I have been looking at the cache latencies of my Intel SB part. I build a ptr chase that takes a given size of memory and breaks it into so many granular chunks. I use the first array entry every granular element to point to the next.
For instance.. in a size spanning 128KB and a granularity of 32KB I create a walk of:
a[0] -> a[32768 * 2]
a[32768 * 2] -> a[32768 * 1]
a[32768 * 1] -> a[32768 * 3]
a[32768 * 3] -> a[0]
The cache size of the L1 is 32KB and has an associativity of 8, so one might expect that the index to a specific way is set via bits 14:12. I do a walk with granular steps of 4KB spanning (8 + n) * 4KB for various n, and I observe:
* for n=0, I get 4 cycles of latency, as expected the L1 latency
* for n=1, I am stressing the associativity of the L1, but I don't get the L2 latency, I'm inbetween, say 5-7 cycles sometimes and other times very close to the L2 latency
* for n=2, I'm getting the L2 latency, makes sense
(question: why for n=1 am I sometimes getting into a mode where I get numbers close the L1 latency, when for the given cachesize and associativity I should be in the L2, is there some buffering for victims to the L2 that my test is hitting in some state with this trivial test?)

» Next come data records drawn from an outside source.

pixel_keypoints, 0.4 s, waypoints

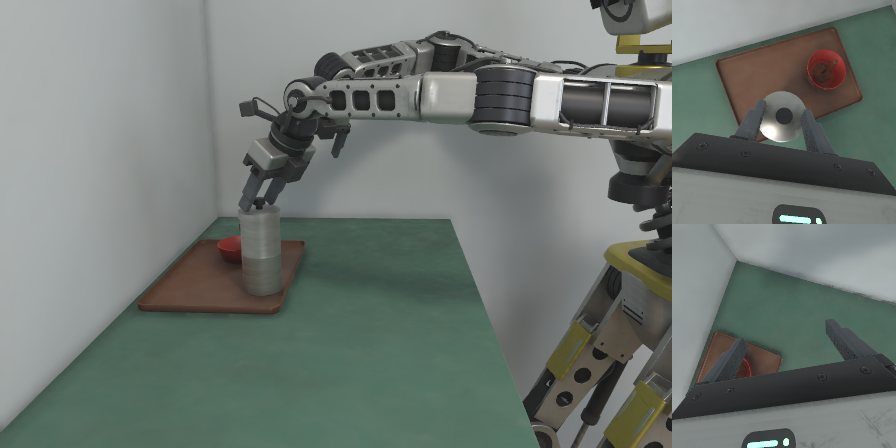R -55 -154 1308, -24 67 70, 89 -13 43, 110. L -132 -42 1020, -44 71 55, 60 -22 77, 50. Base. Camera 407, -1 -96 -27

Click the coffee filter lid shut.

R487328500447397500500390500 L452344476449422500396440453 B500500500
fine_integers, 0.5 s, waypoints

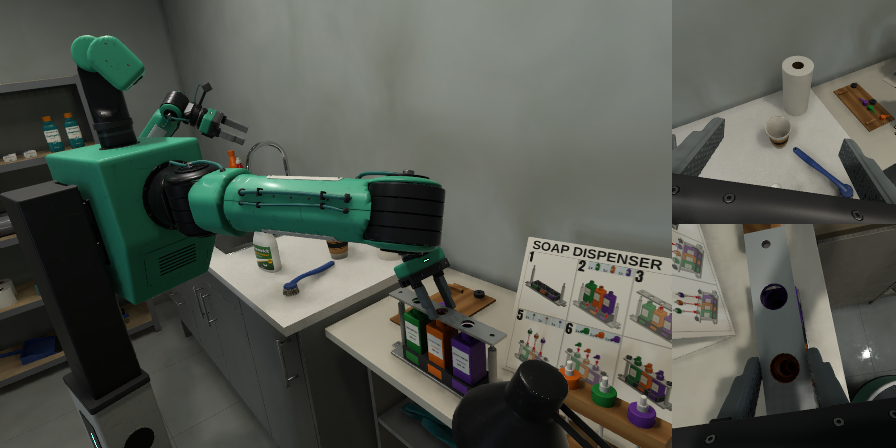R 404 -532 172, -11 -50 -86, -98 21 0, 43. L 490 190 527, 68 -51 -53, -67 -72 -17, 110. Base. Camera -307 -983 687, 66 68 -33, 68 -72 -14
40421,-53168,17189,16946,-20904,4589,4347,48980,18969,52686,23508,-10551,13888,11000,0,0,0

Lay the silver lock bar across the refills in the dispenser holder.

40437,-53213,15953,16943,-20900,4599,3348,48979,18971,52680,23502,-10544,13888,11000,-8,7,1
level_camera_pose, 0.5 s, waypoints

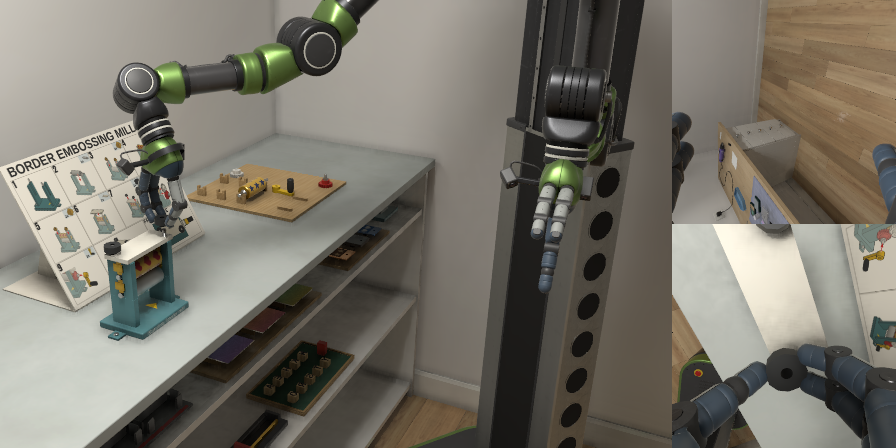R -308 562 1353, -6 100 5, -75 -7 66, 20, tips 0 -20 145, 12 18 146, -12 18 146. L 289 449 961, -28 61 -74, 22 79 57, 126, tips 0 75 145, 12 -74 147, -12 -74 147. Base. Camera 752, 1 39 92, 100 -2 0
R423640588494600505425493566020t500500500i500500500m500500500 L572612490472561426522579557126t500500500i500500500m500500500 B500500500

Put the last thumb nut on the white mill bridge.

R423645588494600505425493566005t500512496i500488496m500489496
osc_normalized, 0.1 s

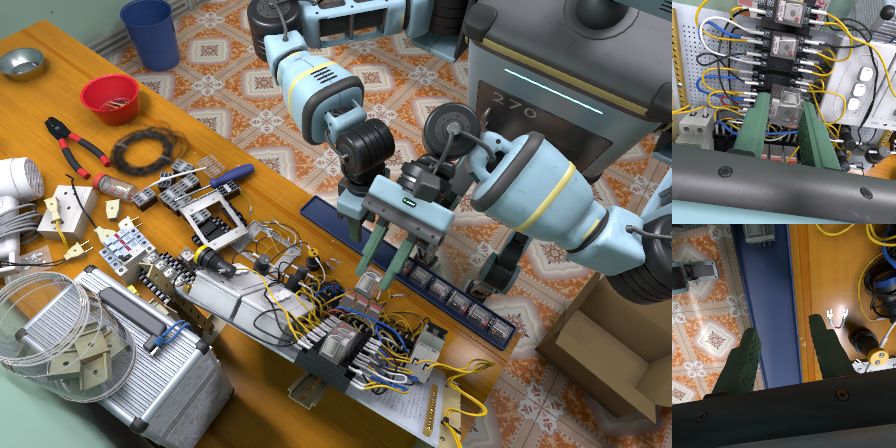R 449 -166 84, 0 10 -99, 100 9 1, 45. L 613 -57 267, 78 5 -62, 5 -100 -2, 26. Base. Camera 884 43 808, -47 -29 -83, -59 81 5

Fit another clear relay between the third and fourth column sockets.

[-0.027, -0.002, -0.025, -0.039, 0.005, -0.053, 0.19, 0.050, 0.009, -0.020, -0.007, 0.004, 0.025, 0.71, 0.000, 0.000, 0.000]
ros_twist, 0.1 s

Then I thought I'd measure the transition between the L2 and L3. The L2 is reported as 256KB and non inclusive of the L1. The associativity is 8, so one might expect the index to the way of the L2 to be determined via bits 17-15. I do a walk with granular steps of 32KB spanning (8 + n) * 32KB for various n, and I observe:
* for n=0, I get the L1 latency, which is expected, the L1 is 8 way associative and we found earlier it maps every one of the 8 steps of 32KB in this test to different ways.. and since there are 8 steps, we fit in the associativity of the L1.
* for n=1, I get 5.2 cycles, which isn't the L2 latency, why?
* for n=2 and greater, I observe the L3 latency, and not the L2 latency, why!?
(question: It appears that there's some interesting behavior going on between the L1 and L2.
* is the L1 a write back cache to the L2? Appears not. The behavior looks alot like the L2 doesn't exist.
* if I do a walk of steps of 4096, once I do 64 of these (which maps the associativity of the L2, but doesn't include that of the L1, which would require 72 such steps) I observe the latency increase from the L2 for 64, which is 12, to 14 for 65 steps, 17 for 66 steps, and so on. I'm observing behavior like either the L1 doesn't exist or a way of the L2 isn't there.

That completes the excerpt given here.